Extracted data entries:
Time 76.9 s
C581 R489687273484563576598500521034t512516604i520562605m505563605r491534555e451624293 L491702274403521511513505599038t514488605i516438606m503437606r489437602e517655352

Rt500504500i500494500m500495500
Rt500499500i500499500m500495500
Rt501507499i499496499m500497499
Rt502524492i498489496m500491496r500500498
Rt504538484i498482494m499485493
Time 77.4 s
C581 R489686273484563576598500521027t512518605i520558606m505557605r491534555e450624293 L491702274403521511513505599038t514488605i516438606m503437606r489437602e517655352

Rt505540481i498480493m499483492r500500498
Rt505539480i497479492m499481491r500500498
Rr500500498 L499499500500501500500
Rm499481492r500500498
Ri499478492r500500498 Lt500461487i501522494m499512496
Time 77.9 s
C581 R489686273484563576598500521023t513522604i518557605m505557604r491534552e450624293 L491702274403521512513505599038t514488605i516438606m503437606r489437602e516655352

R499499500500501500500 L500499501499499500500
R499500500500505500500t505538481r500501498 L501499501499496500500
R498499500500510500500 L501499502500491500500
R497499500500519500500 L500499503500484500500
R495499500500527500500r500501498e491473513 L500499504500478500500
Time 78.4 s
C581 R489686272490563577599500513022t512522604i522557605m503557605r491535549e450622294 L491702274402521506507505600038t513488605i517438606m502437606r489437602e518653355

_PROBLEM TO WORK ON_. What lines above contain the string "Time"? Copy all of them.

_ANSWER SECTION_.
Time 76.9 s
Time 77.4 s
Time 77.9 s
Time 78.4 s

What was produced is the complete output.